There have been a number of reactions to the Corker-Menendez bill, which provides for Congressional oversight of whatever nuclear deal the administration makes with Iran. It passed out of the Senate Foreign Relations Committee yesterday with a 19-0 vote.
J. E. Dyer at Liberty Unyielding looks at the numbers and sees the bill as a loss.
If Congress rejects the Iran deal, and the president vetoes its legislation, Congress will have the balance of a 52-day period to override the veto. If the Senate finds itself unable to act, at some point in this process, Obama’s deal can be implemented without assent from the Senate.To override a veto, of course, opponents will need 67 votes. To uphold a veto, Obama just has to make sure there are 34 votes for his deal. He doesn’t have to have even 51 votes to implement it. With 34, he’s got a major win.The beauty of this for Obama is that he still gets a win if the Senate at any point can’t bring a floor vote. His deal just gets implemented because the Senate failed to act. So it won’t matter if the president has 34 votes for the Iran deal, but not enough to bring the deal to a vote. The win for Obama is merely less photogenic in that case. The effect is the same.
More than that, Dyer writes, given that it’s way too easy for President Obama to win in Congress, the bill could enshrine a deal with Iran as law with no vote and leave Congress with no further recourse but to accept a really bad deal.
An editorial in The Wall Street Journal acknowledges the flaws in the bill but sees the bill as the best or only option of at least putting up a speed bump to slow down an administration hellbent on making any deal it can with Iran.
Committing the U.S. to a deal of this magnitude—concerning proliferation of the world’s most destructive weapons—should require treaty ratification.

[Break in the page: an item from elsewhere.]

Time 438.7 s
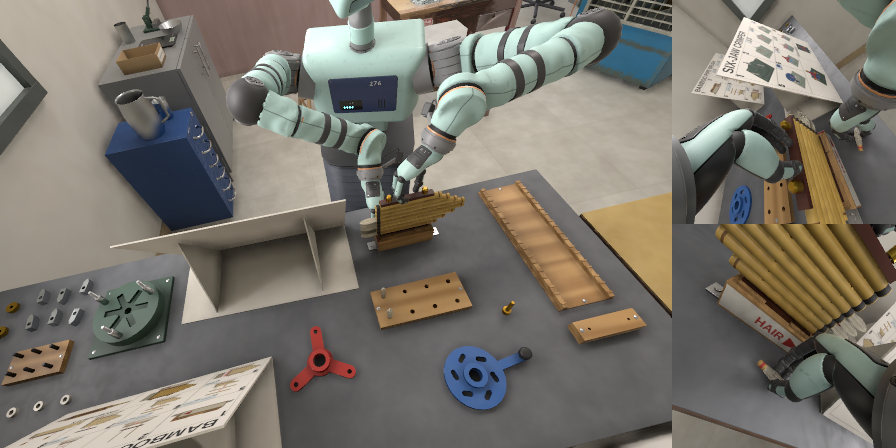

Previous Presidents from JFK to Nixon to Reagan and George H.W. Bush submitted nuclear pacts as treaties. Even Mr. Obama submitted the U.S.-Russian New Start accord as a treaty. …But instead he is giving more authority over American commitments to the United Nations than to the U.S. Congress. By making the accord an executive agreement as opposed to a treaty, and perhaps relying on a filibuster or veto to overcome Congressional opposition, he’s turning the deal into a one-man presidential compact with Iran. This will make it vulnerable to being rejected by the next President, as some of the GOP candidates are already promising.The case for the Corker bill is that it at least guarantees some debate and a vote in Congress on an Iran deal. Mr. Obama can probably do what he wants anyway, but the Iranians are on notice that the United States isn’t run by a single Supreme Leader.
However, The Times of Israel reports that a number of groups – both supporting and opposing the bill – saw the announcement that the president would support the bill as a retreat.

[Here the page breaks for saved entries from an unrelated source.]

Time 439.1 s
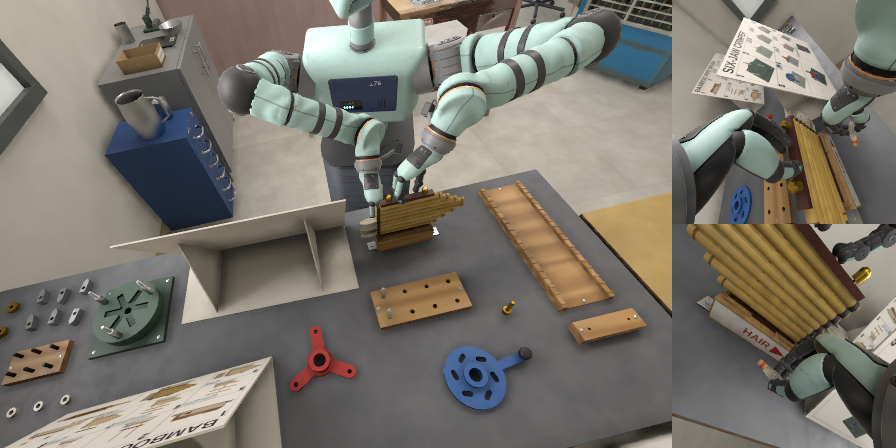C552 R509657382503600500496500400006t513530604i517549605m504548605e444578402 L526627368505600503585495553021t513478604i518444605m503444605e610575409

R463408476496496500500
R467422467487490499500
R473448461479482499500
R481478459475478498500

“Over the course of the morning someone in the White House counted to 67, and then they counted to 290, and then they decided they were better off trying to spin a reversal now than a veto override later,” quipped Omri Ceren, press director at The Israel Project, referring to the number of votes needed for a super majority in the Senate and House, which would override a veto.For weeks, President Barack Obama and Secretary of State John Kerry had campaigned vociferously against the bill, drafted by Sens. Bob Corker (R-Tenn.) and Robert Menendez (D-NJ).They argued that the bill would set back nuclear talks with Iran and also violate the constitutional authority of the executive branch to determine American foreign policy. As late as Tuesday morning, Kerry was on Capitol Hill briefing senators on talks with Iran.
NIAC, the pro-Iran organization, still saw the compromise bill as problematic.

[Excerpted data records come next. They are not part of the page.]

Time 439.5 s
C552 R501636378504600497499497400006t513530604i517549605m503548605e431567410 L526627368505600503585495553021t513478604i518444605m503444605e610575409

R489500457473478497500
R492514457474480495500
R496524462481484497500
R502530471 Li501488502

“NIAC has consistently opposed S.615 because of our concern that it threatened to undermine negotiations and derail a deal. The compromise amendment that was struck by Senators Corker and Cardin does not change the fundamental problems with this bill. It still threatens to derail the talks and kill a deal, and we remain opposed to it,” complained the organization’s policy director, Jamal Abdi.
A hysterical editorial in The New York Times also condemned the deal as “reckless.”
Mr. Obama’s acquiescence might be a tactical move. He could veto the congressional vote on the final agreement, which is supposed to be concluded by the June 30 deadline, rather than expending political capital in vetoing this measure if it were to pass both chambers of Congress. But the Senate committee’s action puts him in an weakened position as the only leader involved in the negotiations who may not be permitted to fully honor commitments that were made.The nuclear deal is the product a multinational negotiation with Iran conducted by the United States, France, Britain, China, Germany and Russia. In no other country has the legislative body demanded the right to block the agreement. Even if Congress barred Mr. Obama from waiving American sanctions, the European Union and the United Nations Security Council could lift the sanctions they imposed, thus undercutting the American decision.
Even the editorial, though, portrayed the president’s support as a retreat, writing, “Mr. Obama initially threatened to veto the legislation, but he backed off rather than face a bipartisan override of his veto.”
To Max Boot, the small achievement of Corker, even at a potentially high cost, was worth it.
Yet today Corker managed to convince every member of the Foreign Relations Committee to endorse a bill that would give Congress the right to approve any lifting of sanctions as a result of the nuclear deal. So thoroughly did he manage to win over Democrats that Obama, facing a veto-proof majority, had no choice but to concede that he would sign the legislation. How did Corker do it? It’s hard to know exactly from the outside but it sounds as if, in negotiating with committee Democrats, he made some cosmetic changes, such as shortening the congressional review period from 60 to 30 days and not requiring Obama to certify that Iran has gotten out of the business of supporting anti-American terrorism. Such changes will spark criticism from some on the right, but the essential point appears intact—namely, that Obama will have to allow Congress to weigh in, something that he has so far adamantly resisted doing.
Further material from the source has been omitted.